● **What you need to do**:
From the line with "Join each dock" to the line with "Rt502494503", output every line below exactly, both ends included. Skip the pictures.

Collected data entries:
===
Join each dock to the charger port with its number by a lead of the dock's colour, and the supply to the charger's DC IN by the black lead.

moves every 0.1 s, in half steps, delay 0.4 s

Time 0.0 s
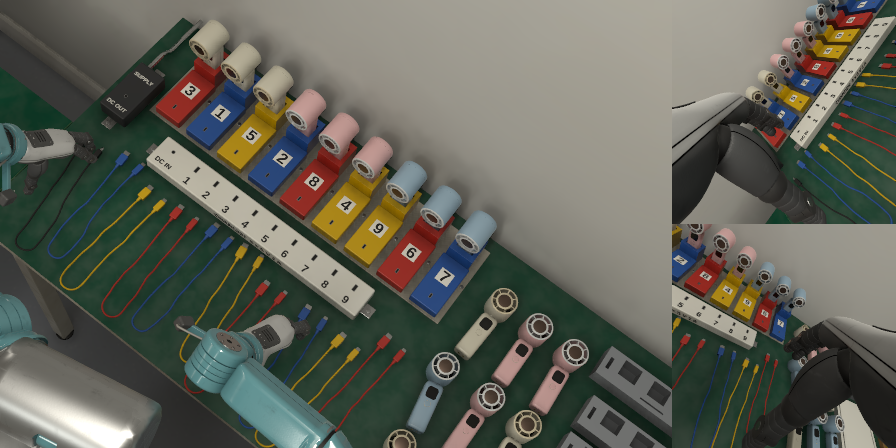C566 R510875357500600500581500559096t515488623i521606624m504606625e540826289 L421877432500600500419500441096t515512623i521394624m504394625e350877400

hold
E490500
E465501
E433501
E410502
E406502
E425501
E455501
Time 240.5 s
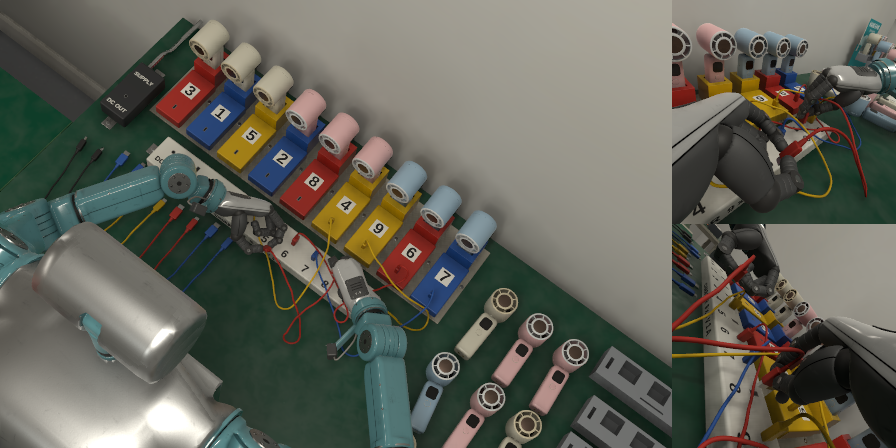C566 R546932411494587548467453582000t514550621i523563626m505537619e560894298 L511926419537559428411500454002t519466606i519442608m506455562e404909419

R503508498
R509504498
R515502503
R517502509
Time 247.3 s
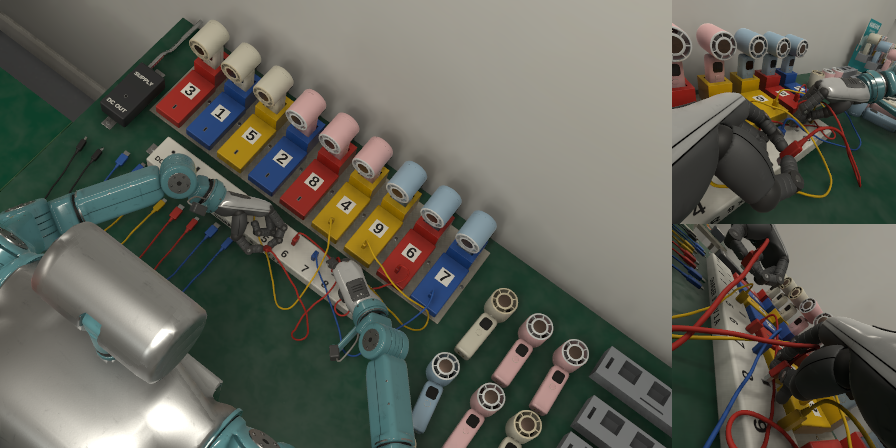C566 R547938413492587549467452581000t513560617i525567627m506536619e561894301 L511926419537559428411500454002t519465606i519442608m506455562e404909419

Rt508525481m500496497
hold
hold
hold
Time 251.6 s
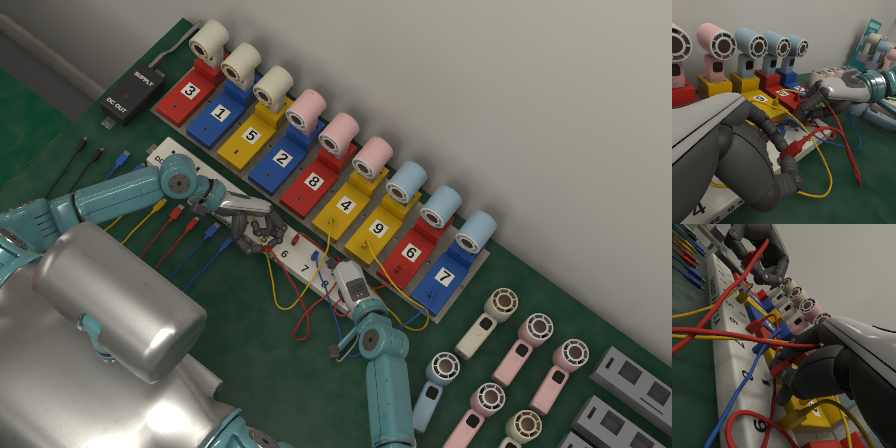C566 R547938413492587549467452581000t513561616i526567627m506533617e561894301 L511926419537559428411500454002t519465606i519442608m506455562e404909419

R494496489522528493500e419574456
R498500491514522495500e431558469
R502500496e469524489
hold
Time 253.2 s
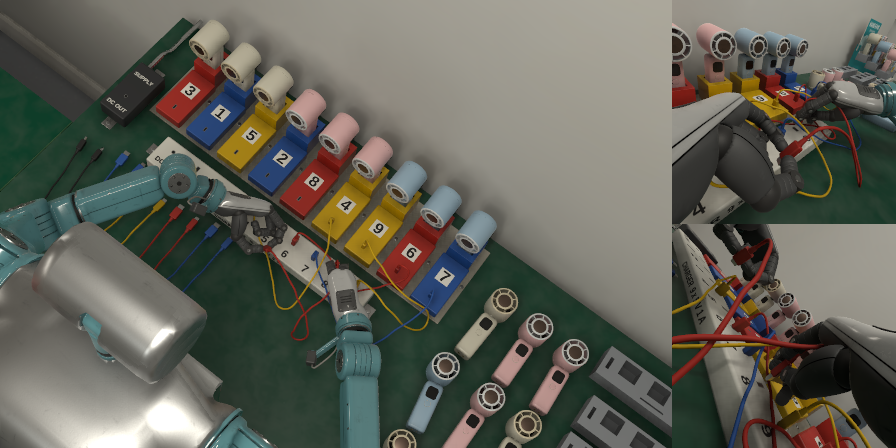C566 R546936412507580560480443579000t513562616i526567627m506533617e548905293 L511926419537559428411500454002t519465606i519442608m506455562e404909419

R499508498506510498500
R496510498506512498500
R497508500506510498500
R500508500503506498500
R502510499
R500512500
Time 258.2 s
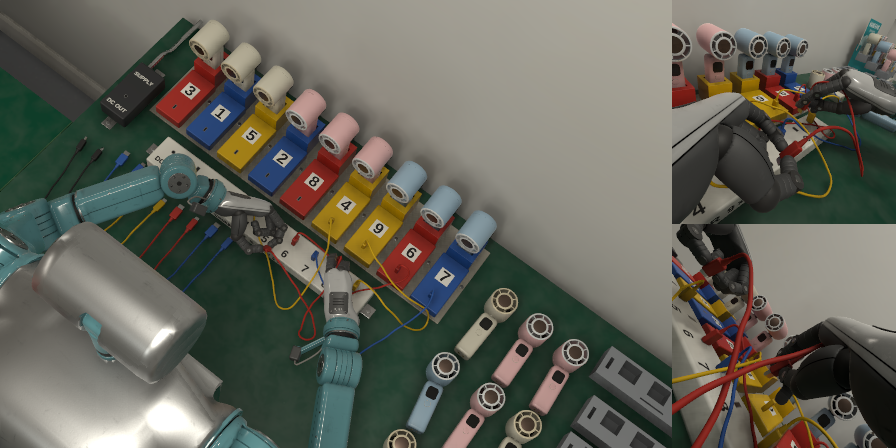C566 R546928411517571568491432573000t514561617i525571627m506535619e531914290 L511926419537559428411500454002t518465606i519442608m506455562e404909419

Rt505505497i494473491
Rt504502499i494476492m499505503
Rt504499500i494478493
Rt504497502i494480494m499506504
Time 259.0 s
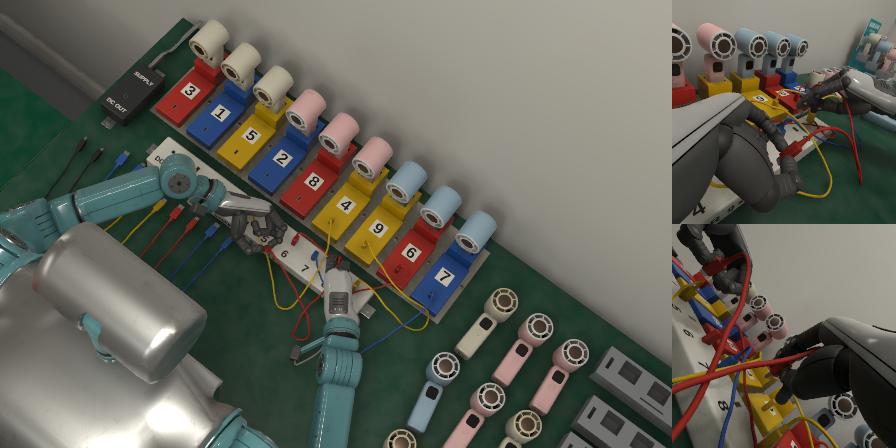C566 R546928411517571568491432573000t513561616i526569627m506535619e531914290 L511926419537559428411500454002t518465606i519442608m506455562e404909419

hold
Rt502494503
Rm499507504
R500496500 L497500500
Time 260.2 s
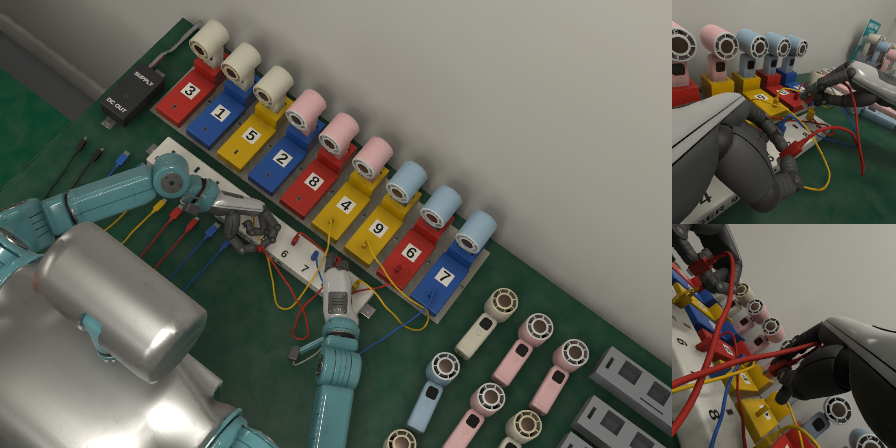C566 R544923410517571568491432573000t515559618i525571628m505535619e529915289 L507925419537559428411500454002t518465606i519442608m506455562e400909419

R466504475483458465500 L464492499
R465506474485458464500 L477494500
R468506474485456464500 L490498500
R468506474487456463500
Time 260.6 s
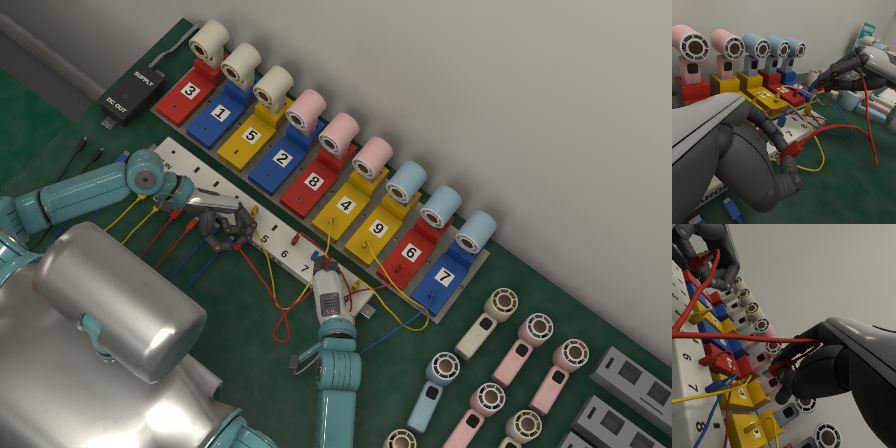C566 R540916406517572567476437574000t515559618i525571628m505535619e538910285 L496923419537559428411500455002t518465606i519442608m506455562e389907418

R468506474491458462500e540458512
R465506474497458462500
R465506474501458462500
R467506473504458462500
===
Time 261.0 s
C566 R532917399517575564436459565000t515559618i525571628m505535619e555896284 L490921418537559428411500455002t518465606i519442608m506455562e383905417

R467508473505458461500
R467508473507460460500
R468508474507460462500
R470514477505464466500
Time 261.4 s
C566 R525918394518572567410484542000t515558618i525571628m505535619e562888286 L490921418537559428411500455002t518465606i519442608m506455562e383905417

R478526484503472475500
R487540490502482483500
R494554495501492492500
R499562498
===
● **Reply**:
Join each dock to the charger port with its number by a lead of the dock's colour, and the supply to the charger's DC IN by the black lead.

moves every 0.1 s, in half steps, delay 0.4 s

Time 0.0 s
C566 R510875357500600500581500559096t515488623i521606624m504606625e540826289 L421877432500600500419500441096t515512623i521394624m504394625e350877400

hold
E490500
E465501
E433501
E410502
E406502
E425501
E455501
Time 240.5 s
C566 R546932411494587548467453582000t514550621i523563626m505537619e560894298 L511926419537559428411500454002t519466606i519442608m506455562e404909419

R503508498
R509504498
R515502503
R517502509
Time 247.3 s
C566 R547938413492587549467452581000t513560617i525567627m506536619e561894301 L511926419537559428411500454002t519465606i519442608m506455562e404909419

Rt508525481m500496497
hold
hold
hold
Time 251.6 s
C566 R547938413492587549467452581000t513561616i526567627m506533617e561894301 L511926419537559428411500454002t519465606i519442608m506455562e404909419

R494496489522528493500e419574456
R498500491514522495500e431558469
R502500496e469524489
hold
Time 253.2 s
C566 R546936412507580560480443579000t513562616i526567627m506533617e548905293 L511926419537559428411500454002t519465606i519442608m506455562e404909419

R499508498506510498500
R496510498506512498500
R497508500506510498500
R500508500503506498500
R502510499
R500512500
Time 258.2 s
C566 R546928411517571568491432573000t514561617i525571627m506535619e531914290 L511926419537559428411500454002t518465606i519442608m506455562e404909419

Rt505505497i494473491
Rt504502499i494476492m499505503
Rt504499500i494478493
Rt504497502i494480494m499506504
Time 259.0 s
C566 R546928411517571568491432573000t513561616i526569627m506535619e531914290 L511926419537559428411500454002t518465606i519442608m506455562e404909419

hold
Rt502494503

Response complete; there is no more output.